图2-2b示出了本公开的方法可以应用的人工智能处理器的结构示意图。
AI芯片的DDR采用非统一内存存取(Non-Uniform Memory Access,NUMA)架构,每个处理集群可以通过NOC0访问不同的DDR通道,但访问不同的DDR通道的延时不同。每个处理集群都对应一个访问延时最低的DDR通道,访问其他通道时延时相对较长。如图2-1b中处理集群与DDR结构图所示,处理集群0,处理集群1,处理集群2和处理集群3分别访问对应的DDR0,DDR1,DDR2和DDR3时延时最低。也就是每个处理核访问了各自处理集群访存延时最低的DDR通道。
由于处理集群内部的访存带宽高于处理核和DDR之间的访问带宽,所以AI芯片可以通过采用处理集群来内部存取共享存储单元,以减少处理核直接访问DDR,从而提高了数据吞吐量。

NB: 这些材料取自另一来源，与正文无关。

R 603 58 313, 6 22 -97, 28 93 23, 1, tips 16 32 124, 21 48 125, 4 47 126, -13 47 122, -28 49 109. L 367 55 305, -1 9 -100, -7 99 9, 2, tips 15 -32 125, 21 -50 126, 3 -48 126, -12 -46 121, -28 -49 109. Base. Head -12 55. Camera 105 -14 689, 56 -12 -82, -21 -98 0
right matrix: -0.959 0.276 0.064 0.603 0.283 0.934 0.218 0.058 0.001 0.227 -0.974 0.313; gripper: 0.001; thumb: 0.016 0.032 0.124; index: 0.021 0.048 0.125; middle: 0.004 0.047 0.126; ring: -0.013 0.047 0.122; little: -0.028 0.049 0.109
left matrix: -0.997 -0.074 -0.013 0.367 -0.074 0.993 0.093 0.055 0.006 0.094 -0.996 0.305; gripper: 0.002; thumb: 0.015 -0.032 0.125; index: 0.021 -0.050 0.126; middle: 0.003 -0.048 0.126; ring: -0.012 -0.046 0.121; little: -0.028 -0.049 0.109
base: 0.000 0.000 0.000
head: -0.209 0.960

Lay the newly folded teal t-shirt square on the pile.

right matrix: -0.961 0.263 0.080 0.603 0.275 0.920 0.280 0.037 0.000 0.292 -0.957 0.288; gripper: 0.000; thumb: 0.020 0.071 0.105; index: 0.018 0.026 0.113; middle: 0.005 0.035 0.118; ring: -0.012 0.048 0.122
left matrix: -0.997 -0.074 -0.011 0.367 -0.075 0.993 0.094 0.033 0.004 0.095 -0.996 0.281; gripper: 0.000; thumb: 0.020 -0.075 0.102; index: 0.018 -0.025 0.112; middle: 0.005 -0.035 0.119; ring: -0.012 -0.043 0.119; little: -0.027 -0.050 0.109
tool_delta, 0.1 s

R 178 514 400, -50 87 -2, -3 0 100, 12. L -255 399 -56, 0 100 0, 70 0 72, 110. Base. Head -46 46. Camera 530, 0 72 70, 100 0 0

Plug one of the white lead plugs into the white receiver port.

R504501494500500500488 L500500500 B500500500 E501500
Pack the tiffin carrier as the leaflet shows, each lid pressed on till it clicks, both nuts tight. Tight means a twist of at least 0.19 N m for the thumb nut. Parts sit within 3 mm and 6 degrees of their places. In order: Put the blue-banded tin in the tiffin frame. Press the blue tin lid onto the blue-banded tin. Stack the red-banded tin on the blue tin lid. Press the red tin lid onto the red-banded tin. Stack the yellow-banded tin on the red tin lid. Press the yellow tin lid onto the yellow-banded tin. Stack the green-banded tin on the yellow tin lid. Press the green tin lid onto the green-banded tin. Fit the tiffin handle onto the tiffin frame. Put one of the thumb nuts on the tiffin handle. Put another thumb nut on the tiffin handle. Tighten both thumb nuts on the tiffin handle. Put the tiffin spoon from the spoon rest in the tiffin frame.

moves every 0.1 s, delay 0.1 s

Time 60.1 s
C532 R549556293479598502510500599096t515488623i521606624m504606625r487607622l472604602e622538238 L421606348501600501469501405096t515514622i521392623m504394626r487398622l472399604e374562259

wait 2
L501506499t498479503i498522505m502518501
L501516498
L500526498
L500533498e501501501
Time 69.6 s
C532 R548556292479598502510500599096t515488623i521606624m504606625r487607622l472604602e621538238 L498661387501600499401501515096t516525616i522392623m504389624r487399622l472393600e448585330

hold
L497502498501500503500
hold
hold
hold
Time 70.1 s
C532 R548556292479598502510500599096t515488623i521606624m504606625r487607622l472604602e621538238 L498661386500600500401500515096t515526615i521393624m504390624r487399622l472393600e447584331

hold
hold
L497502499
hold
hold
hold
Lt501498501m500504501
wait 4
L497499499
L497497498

当需要4核并行计算时,存储单元核可以通过数据广播方式(通过NOC1),将数据由共享存储单元同时广播到处理集群内的4个处理核以进行数据计算。相对于所有处理核通过DDR来读取数据的方式,这种情况下能够降低访存延时,优化计算性能。
如果通过传统方式来进行虚拟化,那么所有的虚拟机将共享全部四个处理集群,当任务比较少的时候,某些处理集群将被空置,从而造成资源浪费。
上面描述了本公开的技术方案所应用的环境,下面将具体描述本公开的多个实施方式。下面结合图2-3和图2-4来描述本发明的具体实施方式。

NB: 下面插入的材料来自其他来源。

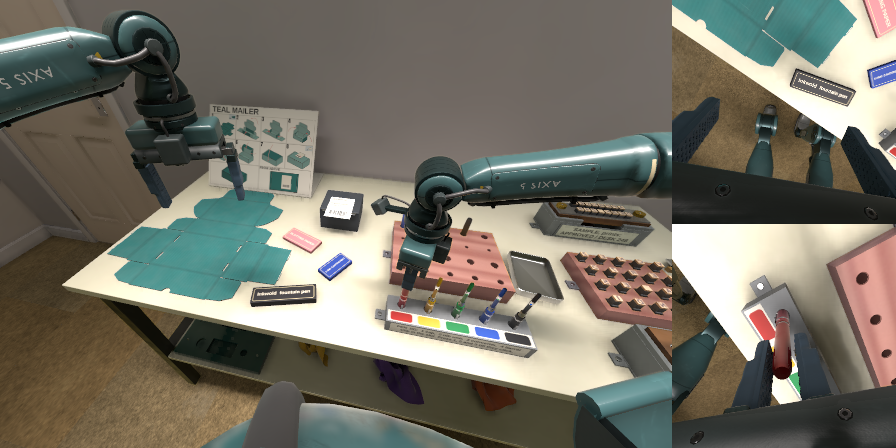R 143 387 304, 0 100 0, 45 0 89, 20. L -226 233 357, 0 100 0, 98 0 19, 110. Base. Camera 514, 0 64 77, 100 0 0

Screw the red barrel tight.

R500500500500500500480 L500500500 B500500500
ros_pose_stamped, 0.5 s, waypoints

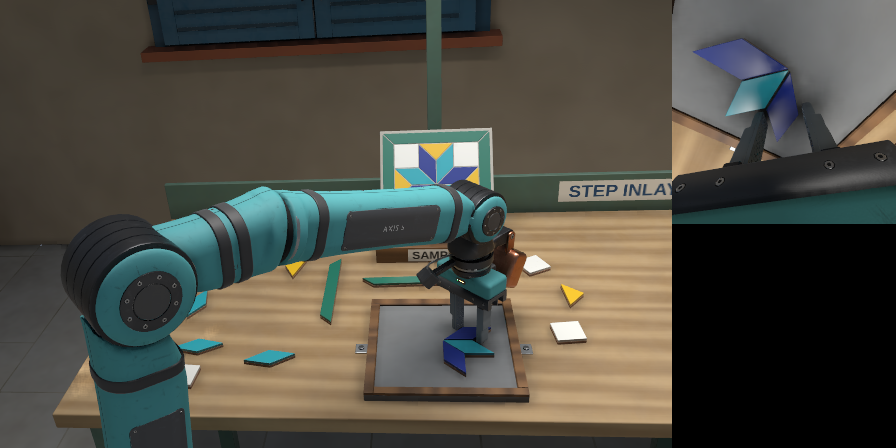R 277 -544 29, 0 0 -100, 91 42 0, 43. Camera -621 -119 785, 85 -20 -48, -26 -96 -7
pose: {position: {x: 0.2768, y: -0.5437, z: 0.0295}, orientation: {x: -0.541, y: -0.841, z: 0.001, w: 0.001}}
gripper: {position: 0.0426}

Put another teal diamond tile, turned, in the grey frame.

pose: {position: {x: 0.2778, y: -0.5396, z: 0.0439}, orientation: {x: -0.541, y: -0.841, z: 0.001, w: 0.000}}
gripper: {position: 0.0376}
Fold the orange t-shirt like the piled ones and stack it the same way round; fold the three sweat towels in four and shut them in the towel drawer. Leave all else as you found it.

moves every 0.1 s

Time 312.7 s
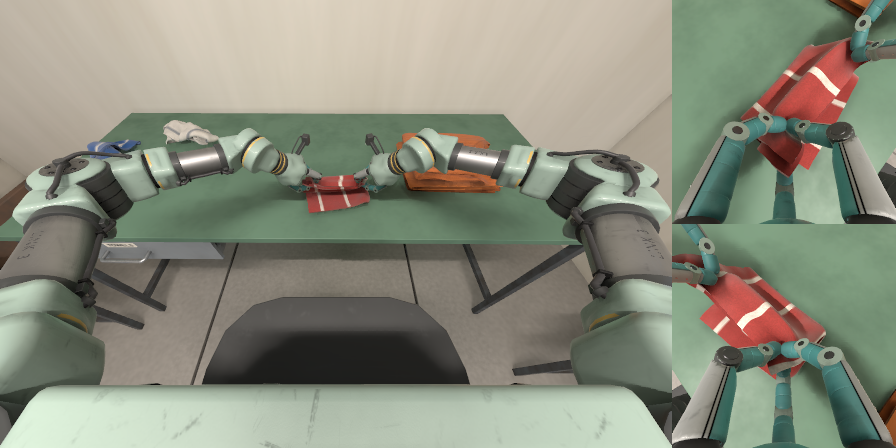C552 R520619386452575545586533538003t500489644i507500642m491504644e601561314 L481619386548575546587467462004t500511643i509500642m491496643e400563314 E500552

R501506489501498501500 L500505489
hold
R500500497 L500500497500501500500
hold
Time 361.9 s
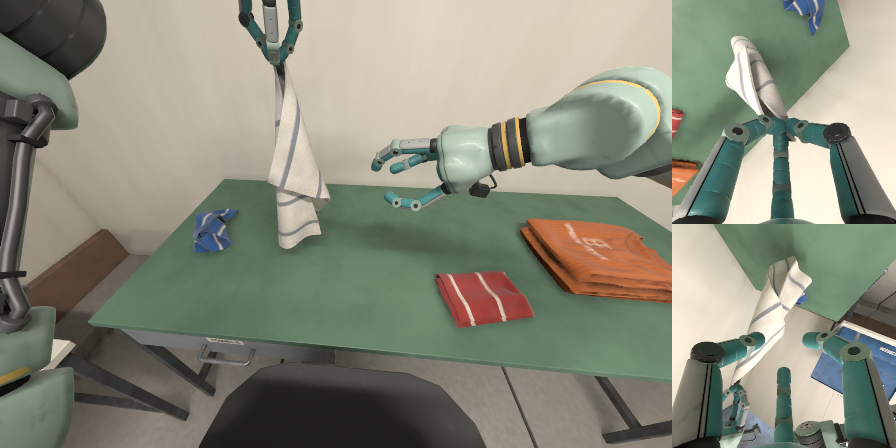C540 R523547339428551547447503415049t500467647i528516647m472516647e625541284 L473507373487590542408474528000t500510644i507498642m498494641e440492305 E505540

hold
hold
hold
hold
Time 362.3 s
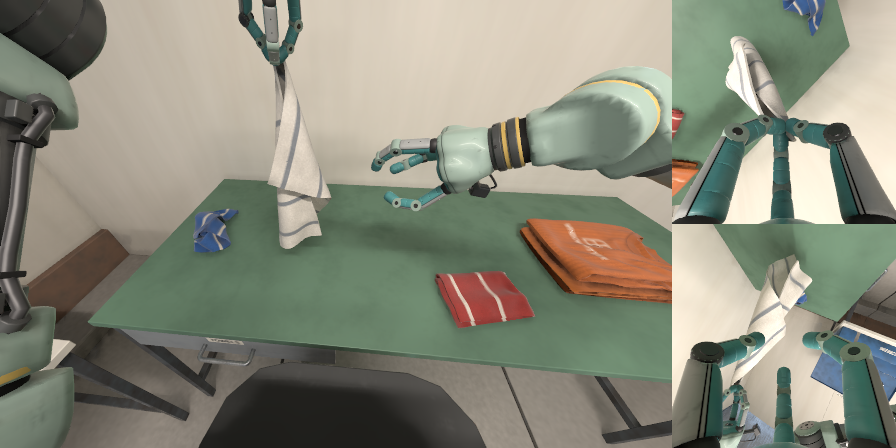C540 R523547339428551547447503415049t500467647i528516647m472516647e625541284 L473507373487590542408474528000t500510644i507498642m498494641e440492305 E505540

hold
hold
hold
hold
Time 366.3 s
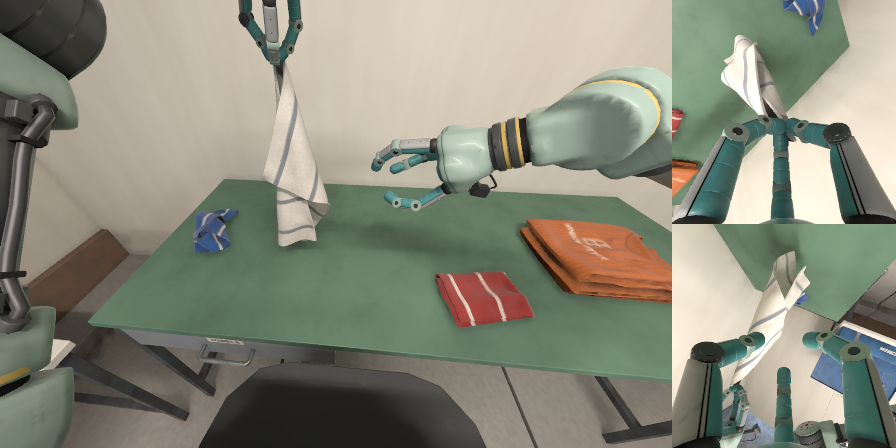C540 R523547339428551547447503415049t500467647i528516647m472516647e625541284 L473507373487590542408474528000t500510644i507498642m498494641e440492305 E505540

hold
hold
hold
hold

图2-3示出了根据本公开第一方面的基于多核处理器,例如AI处理器,的虚拟化方法,其中,所述多核处理器包括多个处理核,所述方法包括:在操作2-S310,将所述多核处理器划分为多个虚拟功能,每个所述虚拟功能对应于一个或多个处理核;以及在操作2-S320,将所述虚拟功能对应到虚拟机。
图2-4示出了根据本公开的一个实施方式的一种虚拟化系统,该虚拟化系统包括:多核处理器,所述多核处理器包括多个处理核;多个虚拟功能VF0-VF3,每个所述虚拟功能对应于一个或多个处理核;以及虚拟机(虚拟机0-虚拟机3),所述虚拟机对应于所述虚拟功能。

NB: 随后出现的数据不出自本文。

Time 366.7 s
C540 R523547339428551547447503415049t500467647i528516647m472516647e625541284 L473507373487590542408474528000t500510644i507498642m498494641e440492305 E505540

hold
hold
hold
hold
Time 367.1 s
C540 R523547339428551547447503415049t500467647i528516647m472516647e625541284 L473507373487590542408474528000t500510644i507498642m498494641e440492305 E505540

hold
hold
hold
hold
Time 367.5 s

以上的方法和系统可以通过SR-IOV(Single Root I/O Virtualization)技术来实现。SR-IOV技术是一种基于硬件的虚拟化解决方案,可提供高性能和可伸缩性的虚拟解决方案。SR-IOV制定了标准化机制来实现多个虚拟机共享一个I/O设备。使得在虚拟机之间高效共享PCIe(Peripheral Component Interconnect Express,快速外设组件互连)设备,可以获得与本机相似的I/O性能。
SR-IOV分为的以下两种功能类型:
PF(Physical Function物理功能):具有PCI功能,用于支持SR-IOV功能,如SR-IOV规范中定义。PF包含SR-IOV功能结构,用于管理SR-IOV功能。PF是全功能的PCIe功能,可以像其他任何PCIe设备一样进行发现、管理和处理。PF拥有完全配置资源,可以用于配置或控制PCIe设备。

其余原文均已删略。